Comment nous animions cet atelier avant de le faire avec Alberto
Pour cet atelier nous avons habituellement ces pré-requis :
- Un sujet à traiter, cela peut être un système complet ou un point particulier ;
- Au moins 2h de réelle disponibilité pour tous les participants ;
- Un facilitateur qui assurera le bon déroulement de l’atelier et la participation bienveillante de tout le monde ;
- Une petite dizaine de participants travaillant sur le domain avec des experts du domain et des développeurs. Cet atelier fonctionne éminemment mieux si tous les participants sont dans la même pièce ;
- Un mur virtuellement infini ;
- Une salle dont on enlève les chaises : les participants doivent rester debout ;
- Un rouleau de papier et du scotch pour recouvrir et protéger votre mur ;
- Des posts-its de différentes couleurs, à minima : orange, bleu, jaune, rose fluo et rose clair (selon le déroulement et le but recherché vous pouvez avoir besoin d’autres couleurs) ;
- Des stylos / feutres fins pour tous les participants.
Une fois ces éléments rassemblés, le mur protégé et le tuto sur le décollage de post-its fait, on distribue des posts-its oranges à tous les participants. Sur ces posts-its on va chercher à identifier les événements, ils sont :
- Au passé : ce sont des choses qui se sont passées ;
- Simple : pas de description complexe ;
- Partagés : tous les participants doivent être d’accord sur les termes ;
- Compréhensible par tous : pas de termes techniques ici, on note les événements métier.

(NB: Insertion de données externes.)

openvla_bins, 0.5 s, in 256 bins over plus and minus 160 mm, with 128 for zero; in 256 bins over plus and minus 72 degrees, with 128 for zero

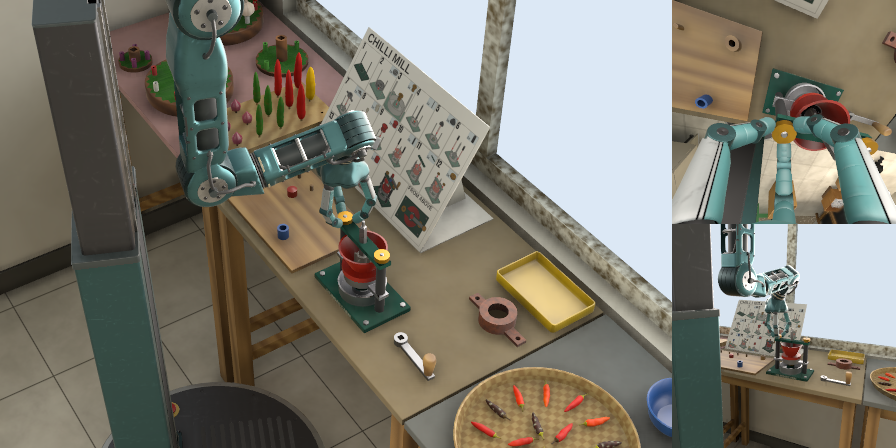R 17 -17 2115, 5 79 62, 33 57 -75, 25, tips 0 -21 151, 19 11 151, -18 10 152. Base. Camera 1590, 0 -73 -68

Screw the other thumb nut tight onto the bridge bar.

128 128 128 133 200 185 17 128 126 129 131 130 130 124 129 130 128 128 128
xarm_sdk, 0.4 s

À ce moment les experts du Domain vont commencer à nous raconter l'histoire du traitement que l'on cherche à modéliser. Tout le monde peut couper à tout moment pour demander ou apporter des précisions mais surtout pour noter les événements qui sont en train d’être mis en lumière.
Pendant 20 minutes chacun va donc proposer et noter des événements que l’on va placer au mur sur des post-its orange dans l’ordre chronologique (de gauche à droite).
Les photos sont tirées d’une vidéo live que nous avons faite d’un EventStorming. Cela explique la piètre qualité et les mauvais cadrages (pour trouver les rares moments où personne n’est devant les post-its)...
Une fois ces 20 minutes passées prenez 5 minutes de pause pour expliquer l’utilité des post-its roses : noter les questions en suspens. L’idée n’est pas de chercher une réponse si on ne peut l’avoir tout de suite (manque d’information, manque de connaissance, …) mais simplement de noter que ce point est en suspens.
Dans certains cas vous aurez eu besoin de présenter les post-its roses avant cette pause. Ne laissez pas les gens chercher des solutions s'il est évident qu’elles ne peuvent pas apparaître en session !
Profitez aussi de ces 5 minutes pour prendre un peu de recul, recentrer tout le monde et fusionner les doublons si de petits groupes se sont naturellement formés.
Reprenez ensuite pour une nouvelle session de 20 minutes à trouver des événements (et des questions).
À ce stade deux options :
- Il est évident qu’il vous manque des événements : vous pouvez repartir pour une session de découverte d'événements ;
- Les événements semblent être clairement trouvés : vous pouvez alors présenter trois nouvelles couleurs de post-it :
- Bleu : Ce sont les commandes, des actions qui permettent le déclenchement d’un événement. Ce sont des verbes à l’infinitif ;
- Jaune (pouvant être coupés en deux) : Ce sont les acteurs qui déclenchent les commandes ;
- Rose clair : Ce sont les systèmes externes qui déclenchent les événements (messages, temps, …) ;
Les déclencheurs doivent être positionnés à gauche des événements qu’ils déclenchent (si un événement en déclenche un autre on garde donc l’affichage temporel). Les acteurs sont ajoutés en bas à gauche des commandes :
Il est fréquent de vouloir mettre des commandes à la place des événements dans les premières boucles. La grande idée de cet atelier est justement de commencer par ce qui se passe réellement sur le système : il faut être très vigilant et ne pas faire apparaître les commandes trop tôt.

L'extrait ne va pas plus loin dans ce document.